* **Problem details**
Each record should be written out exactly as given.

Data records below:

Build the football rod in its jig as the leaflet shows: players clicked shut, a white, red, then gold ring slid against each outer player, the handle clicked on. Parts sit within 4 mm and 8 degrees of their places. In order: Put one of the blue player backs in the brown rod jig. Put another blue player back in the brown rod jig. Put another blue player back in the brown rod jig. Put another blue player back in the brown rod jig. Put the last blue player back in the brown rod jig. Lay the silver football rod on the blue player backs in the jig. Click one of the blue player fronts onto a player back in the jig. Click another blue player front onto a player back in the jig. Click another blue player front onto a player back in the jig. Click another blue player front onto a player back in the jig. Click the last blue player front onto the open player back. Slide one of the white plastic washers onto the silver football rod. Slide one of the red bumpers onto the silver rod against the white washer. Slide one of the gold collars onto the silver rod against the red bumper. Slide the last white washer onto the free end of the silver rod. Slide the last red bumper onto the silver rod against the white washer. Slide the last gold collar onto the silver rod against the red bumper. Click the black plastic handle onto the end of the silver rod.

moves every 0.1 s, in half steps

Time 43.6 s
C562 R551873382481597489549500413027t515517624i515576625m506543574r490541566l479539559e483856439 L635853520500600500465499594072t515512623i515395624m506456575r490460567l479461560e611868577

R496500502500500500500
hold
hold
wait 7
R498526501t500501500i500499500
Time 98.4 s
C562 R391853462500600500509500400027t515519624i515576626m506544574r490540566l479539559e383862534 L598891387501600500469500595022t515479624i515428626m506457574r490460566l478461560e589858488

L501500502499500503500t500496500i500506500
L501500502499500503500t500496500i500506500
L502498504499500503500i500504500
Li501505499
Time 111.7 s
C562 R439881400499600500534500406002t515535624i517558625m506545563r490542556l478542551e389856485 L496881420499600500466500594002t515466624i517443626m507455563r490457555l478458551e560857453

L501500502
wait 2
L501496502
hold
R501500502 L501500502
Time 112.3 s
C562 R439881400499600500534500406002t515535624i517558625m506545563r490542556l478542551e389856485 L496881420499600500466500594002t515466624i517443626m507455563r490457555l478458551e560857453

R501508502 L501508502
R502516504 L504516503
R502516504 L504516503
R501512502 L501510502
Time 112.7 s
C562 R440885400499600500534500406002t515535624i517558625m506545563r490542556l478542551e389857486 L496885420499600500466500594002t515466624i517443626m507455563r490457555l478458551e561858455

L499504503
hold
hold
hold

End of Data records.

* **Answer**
Build the football rod in its jig as the leaflet shows: players clicked shut, a white, red, then gold ring slid against each outer player, the handle clicked on. Parts sit within 4 mm and 8 degrees of their places. In order: Put one of the blue player backs in the brown rod jig. Put another blue player back in the brown rod jig. Put another blue player back in the brown rod jig. Put another blue player back in the brown rod jig. Put the last blue player back in the brown rod jig. Lay the silver football rod on the blue player backs in the jig. Click one of the blue player fronts onto a player back in the jig. Click another blue player front onto a player back in the jig. Click another blue player front onto a player back in the jig. Click another blue player front onto a player back in the jig. Click the last blue player front onto the open player back. Slide one of the white plastic washers onto the silver football rod. Slide one of the red bumpers onto the silver rod against the white washer. Slide one of the gold collars onto the silver rod against the red bumper. Slide the last white washer onto the free end of the silver rod. Slide the last red bumper onto the silver rod against the white washer. Slide the last gold collar onto the silver rod against the red bumper. Click the black plastic handle onto the end of the silver rod.

moves every 0.1 s, in half steps

Time 43.6 s
C562 R551873382481597489549500413027t515517624i515576625m506543574r490541566l479539559e483856439 L635853520500600500465499594072t515512623i515395624m506456575r490460567l479461560e611868577

R496500502500500500500
hold
hold
wait 7
R498526501t500501500i500499500
Time 98.4 s
C562 R391853462500600500509500400027t515519624i515576626m506544574r490540566l479539559e383862534 L598891387501600500469500595022t515479624i515428626m506457574r490460566l478461560e589858488

L501500502499500503500t500496500i500506500
L501500502499500503500t500496500i500506500
L502498504499500503500i500504500
Li501505499
Time 111.7 s
C562 R439881400499600500534500406002t515535624i517558625m506545563r490542556l478542551e389856485 L496881420499600500466500594002t515466624i517443626m507455563r490457555l478458551e560857453

L501500502
wait 2
L501496502
hold
R501500502 L501500502
Time 112.3 s
C562 R439881400499600500534500406002t515535624i517558625m506545563r490542556l478542551e389856485 L496881420499600500466500594002t515466624i517443626m507455563r490457555l478458551e560857453

R501508502 L501508502
R502516504 L504516503
R502516504 L504516503
R501512502 L501510502
Time 112.7 s
C562 R440885400499600500534500406002t515535624i517558625m506545563r490542556l478542551e389857486 L496885420499600500466500594002t515466624i517443626m507455563r490457555l478458551e561858455

L499504503
hold
hold
hold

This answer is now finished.